The median age in the city was 40.4 years. 24.4% of residents were under the age of 18; 8.3% were between the ages of 18 and 24; 23.5% were from 25 to 44; 27.6% were from 45 to 64; and 16.3% were 65 years of age or older. The gender makeup of the city was 50.0% male and 50.0% female.

===2000 census===
As of the census of 2000, there were 2,395 people, 1,023 households, and 603 families residing in the village. The population density was 1,235.1 PD/sqmi. There were 1,239 housing units at an average density of 639.0 /sqmi. The racial makeup of the city was 94.70% White, 0.13% African American, 1.59% Native American, 0.25% Asian, 0.25% Pacific Islander, 0.46% from other races, and 2.63% from two or more races. Hispanic or Latino of any race were 1.75% of the population.

There were 1,023 households, out of which 30.0% had children under the age of 18 living with them, 43.0% were married couples living together, 11.8% had a female householder with no husband present, and 41.0% were non-families. 35.3% of all households were made up of individuals, and 16.7% had someone living alone who was 65 years of age or older. The average household size was 2.27 and the average family size was 2.94.
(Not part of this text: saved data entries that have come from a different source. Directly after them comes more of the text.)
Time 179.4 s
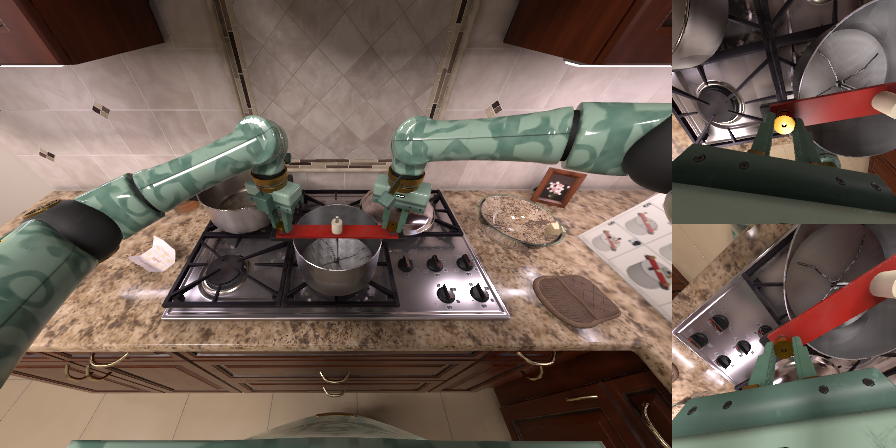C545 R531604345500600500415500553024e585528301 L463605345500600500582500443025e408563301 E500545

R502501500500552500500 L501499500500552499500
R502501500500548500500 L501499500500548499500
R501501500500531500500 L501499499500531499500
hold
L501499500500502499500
In the city, the population was spread out, with 26.1% under the age of 18, 8.1% from 18 to 24, 26.1% from 25 to 44, 21.4% from 45 to 64, and 18.4% who were 65 years of age or older. The median age was 37 years. For every 100 females, there were 93.9 males. For every 100 females age 18 and over, there were 89.1 males.
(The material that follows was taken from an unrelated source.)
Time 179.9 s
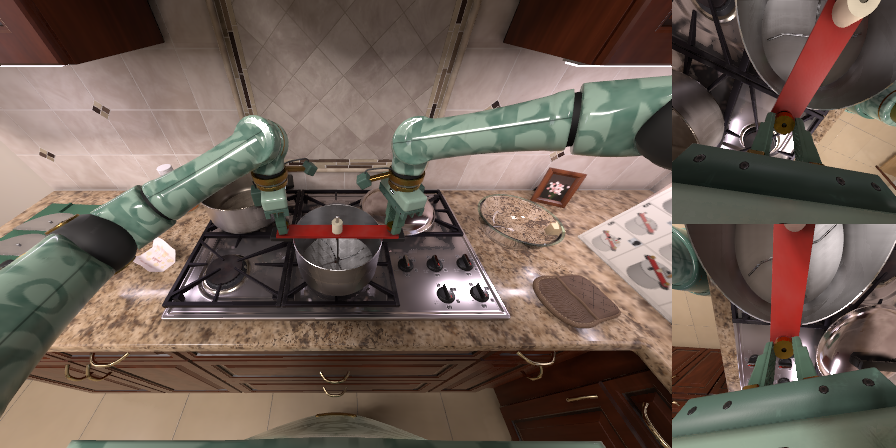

The median income for a household in the village was $25,898, and the median income for a family was $32,260. Males had a median income of $29,214 versus $17,391 for females. The per capita income for the village was $16,274. About 17.3% of families and 21.8% of the population were below the poverty line, including 30.2% of those under age 18 and 7.3% of those age 65 or over.
==Transportation==
Intercity bus service to the city is provided by Jefferson Lines.